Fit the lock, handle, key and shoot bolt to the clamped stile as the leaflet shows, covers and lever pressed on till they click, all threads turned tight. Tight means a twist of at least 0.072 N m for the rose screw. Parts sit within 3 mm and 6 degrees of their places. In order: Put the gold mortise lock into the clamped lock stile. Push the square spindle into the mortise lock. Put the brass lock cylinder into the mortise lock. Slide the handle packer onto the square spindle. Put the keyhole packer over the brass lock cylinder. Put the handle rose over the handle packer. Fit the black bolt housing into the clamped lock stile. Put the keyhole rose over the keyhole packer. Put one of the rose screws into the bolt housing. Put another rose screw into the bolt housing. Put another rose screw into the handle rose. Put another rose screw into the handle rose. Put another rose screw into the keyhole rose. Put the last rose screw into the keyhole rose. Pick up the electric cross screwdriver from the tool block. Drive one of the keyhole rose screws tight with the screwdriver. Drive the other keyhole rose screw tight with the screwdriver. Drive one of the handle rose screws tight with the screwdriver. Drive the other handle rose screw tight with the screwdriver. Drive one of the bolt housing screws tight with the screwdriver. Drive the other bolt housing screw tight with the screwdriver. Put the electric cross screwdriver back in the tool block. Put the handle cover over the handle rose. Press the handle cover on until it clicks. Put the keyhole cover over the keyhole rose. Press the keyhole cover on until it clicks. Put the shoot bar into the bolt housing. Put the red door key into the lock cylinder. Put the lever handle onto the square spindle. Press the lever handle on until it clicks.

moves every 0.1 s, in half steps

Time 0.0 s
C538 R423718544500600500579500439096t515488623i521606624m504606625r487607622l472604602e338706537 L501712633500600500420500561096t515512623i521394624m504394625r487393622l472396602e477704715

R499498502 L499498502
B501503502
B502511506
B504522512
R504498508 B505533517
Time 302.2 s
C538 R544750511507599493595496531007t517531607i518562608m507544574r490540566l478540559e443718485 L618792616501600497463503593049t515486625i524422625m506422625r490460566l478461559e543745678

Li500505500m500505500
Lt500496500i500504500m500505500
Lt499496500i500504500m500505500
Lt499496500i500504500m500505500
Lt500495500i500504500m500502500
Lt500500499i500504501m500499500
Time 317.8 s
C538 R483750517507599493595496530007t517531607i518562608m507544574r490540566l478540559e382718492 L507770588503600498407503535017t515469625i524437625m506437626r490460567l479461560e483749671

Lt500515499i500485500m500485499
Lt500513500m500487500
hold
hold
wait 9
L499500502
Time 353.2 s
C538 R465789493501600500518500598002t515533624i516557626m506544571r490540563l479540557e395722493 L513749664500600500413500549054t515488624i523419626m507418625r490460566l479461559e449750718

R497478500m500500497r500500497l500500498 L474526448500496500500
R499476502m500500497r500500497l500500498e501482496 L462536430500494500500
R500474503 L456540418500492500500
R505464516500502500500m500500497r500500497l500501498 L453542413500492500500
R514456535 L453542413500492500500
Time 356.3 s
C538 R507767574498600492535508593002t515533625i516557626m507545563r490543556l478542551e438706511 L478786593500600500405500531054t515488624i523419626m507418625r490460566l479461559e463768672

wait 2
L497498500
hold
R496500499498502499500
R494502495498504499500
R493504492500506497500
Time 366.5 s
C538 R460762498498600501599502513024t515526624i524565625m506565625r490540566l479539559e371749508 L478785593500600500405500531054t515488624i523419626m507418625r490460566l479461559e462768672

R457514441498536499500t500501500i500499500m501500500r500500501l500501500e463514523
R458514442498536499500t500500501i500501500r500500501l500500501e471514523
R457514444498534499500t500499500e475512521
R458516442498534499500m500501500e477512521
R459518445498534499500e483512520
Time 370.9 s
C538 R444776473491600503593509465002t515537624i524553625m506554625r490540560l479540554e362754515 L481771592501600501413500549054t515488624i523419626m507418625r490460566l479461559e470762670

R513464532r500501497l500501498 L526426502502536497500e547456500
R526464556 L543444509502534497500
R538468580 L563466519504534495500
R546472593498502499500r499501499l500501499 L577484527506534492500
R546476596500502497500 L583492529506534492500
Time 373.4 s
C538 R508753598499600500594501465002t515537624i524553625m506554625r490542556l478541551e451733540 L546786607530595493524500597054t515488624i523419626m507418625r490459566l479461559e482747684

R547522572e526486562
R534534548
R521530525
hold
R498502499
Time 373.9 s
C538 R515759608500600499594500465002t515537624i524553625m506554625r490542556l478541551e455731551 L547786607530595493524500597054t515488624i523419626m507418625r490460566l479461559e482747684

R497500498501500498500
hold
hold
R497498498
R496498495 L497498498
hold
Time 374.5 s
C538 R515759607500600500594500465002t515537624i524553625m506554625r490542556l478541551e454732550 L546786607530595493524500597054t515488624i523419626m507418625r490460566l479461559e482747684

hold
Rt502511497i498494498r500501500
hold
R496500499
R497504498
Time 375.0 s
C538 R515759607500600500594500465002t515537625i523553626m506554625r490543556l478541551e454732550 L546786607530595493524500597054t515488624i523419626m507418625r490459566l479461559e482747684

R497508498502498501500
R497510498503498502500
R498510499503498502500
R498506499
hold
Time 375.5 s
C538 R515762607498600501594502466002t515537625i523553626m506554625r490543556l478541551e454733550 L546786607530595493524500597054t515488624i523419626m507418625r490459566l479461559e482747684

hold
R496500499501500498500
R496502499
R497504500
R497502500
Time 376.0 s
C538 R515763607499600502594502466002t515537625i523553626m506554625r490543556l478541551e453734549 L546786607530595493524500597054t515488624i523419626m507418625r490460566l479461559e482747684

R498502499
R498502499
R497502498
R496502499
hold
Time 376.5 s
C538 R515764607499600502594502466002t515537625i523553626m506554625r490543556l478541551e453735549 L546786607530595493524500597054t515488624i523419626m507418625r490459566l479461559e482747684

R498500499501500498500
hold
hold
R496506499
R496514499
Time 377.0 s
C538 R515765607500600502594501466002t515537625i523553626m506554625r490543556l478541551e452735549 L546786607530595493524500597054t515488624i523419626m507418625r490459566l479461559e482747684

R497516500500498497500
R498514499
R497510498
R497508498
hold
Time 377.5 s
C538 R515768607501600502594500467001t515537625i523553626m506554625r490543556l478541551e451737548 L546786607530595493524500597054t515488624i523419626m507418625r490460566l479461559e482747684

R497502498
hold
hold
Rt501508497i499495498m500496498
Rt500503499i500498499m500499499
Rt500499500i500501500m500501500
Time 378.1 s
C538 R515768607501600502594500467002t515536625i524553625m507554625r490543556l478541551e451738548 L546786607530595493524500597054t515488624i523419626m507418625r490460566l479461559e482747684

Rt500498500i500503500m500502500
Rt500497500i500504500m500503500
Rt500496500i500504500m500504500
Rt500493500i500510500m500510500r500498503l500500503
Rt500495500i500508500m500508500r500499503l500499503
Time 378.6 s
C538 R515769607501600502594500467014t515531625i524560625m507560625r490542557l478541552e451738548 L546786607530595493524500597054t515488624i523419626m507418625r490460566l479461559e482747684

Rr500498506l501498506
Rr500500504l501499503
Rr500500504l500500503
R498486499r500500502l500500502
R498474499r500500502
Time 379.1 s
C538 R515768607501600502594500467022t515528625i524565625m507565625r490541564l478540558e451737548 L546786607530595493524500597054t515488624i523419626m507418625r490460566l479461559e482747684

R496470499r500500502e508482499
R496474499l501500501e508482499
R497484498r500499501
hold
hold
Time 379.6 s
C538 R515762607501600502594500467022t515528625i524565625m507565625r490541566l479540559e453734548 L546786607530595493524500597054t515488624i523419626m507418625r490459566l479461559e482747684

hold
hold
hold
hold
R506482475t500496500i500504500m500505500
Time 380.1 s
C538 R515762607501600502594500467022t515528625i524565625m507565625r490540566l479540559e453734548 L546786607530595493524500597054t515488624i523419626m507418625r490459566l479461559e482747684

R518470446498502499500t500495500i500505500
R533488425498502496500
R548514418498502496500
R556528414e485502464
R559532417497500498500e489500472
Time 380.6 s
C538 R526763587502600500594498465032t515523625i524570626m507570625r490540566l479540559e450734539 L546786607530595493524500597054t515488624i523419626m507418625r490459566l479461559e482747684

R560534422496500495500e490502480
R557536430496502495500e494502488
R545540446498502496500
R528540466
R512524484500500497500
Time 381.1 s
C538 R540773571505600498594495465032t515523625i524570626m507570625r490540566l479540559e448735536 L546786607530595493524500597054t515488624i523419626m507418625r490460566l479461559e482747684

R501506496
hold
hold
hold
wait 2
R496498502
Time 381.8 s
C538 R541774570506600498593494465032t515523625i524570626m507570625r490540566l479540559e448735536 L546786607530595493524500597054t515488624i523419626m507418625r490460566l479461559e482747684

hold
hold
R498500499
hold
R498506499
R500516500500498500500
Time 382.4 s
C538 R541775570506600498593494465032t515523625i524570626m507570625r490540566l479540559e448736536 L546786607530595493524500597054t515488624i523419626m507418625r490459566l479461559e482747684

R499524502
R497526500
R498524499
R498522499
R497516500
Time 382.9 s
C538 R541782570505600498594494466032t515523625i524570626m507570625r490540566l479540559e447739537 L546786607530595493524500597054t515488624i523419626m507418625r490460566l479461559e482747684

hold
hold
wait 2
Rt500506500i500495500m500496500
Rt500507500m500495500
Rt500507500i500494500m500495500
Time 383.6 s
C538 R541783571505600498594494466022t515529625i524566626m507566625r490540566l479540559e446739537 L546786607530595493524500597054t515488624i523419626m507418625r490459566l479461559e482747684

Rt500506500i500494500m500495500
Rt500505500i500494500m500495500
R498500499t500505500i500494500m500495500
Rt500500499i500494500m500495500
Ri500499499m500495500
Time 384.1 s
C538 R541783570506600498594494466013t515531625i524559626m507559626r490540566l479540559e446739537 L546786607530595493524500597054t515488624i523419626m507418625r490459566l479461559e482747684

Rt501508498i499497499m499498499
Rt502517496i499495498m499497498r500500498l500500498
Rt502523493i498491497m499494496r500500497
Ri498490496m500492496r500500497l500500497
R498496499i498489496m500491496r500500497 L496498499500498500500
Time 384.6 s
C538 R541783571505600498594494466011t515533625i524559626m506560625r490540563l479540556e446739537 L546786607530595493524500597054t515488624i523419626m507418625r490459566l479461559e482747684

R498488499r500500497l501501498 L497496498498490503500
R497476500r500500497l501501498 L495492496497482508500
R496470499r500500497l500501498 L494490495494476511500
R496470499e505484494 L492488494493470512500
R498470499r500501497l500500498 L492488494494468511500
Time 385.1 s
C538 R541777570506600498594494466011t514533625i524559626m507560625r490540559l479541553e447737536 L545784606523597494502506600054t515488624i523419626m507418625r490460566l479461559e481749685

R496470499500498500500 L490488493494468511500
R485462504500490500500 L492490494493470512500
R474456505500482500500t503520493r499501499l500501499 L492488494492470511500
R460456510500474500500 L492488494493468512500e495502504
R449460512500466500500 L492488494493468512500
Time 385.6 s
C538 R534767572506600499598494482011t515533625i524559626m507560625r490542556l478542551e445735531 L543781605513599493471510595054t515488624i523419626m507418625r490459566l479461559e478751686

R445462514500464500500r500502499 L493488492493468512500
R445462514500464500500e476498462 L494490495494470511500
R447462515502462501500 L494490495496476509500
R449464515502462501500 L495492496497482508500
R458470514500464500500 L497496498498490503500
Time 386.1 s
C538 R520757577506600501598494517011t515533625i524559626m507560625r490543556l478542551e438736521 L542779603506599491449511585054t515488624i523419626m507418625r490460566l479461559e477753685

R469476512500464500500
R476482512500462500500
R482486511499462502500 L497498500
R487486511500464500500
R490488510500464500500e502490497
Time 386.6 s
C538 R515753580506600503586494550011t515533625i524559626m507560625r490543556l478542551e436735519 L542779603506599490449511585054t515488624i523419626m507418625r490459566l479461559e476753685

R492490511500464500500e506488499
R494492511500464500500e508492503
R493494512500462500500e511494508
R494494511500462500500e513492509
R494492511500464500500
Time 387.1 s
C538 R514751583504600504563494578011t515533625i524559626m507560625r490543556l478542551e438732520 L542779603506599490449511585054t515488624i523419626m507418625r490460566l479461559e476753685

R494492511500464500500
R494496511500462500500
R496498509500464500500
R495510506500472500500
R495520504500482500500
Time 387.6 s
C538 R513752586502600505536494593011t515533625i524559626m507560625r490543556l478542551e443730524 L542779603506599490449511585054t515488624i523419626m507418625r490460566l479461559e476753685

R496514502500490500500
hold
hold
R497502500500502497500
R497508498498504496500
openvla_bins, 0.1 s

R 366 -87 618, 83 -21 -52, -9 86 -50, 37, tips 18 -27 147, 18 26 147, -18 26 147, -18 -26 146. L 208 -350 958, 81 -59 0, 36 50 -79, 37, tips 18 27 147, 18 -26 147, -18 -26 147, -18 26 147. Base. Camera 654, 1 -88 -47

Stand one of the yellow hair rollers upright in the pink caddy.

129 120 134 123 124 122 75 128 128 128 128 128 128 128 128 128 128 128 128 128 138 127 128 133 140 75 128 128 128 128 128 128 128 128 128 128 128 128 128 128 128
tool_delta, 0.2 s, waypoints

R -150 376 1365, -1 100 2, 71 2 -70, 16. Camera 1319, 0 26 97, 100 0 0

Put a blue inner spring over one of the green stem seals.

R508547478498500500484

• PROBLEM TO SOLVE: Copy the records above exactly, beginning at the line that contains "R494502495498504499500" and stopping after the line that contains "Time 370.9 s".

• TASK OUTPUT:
R494502495498504499500
R493504492500506497500
Time 366.5 s
C538 R460762498498600501599502513024t515526624i524565625m506565625r490540566l479539559e371749508 L478785593500600500405500531054t515488624i523419626m507418625r490460566l479461559e462768672

R457514441498536499500t500501500i500499500m501500500r500500501l500501500e463514523
R458514442498536499500t500500501i500501500r500500501l500500501e471514523
R457514444498534499500t500499500e475512521
R458516442498534499500m500501500e477512521
R459518445498534499500e483512520
Time 370.9 s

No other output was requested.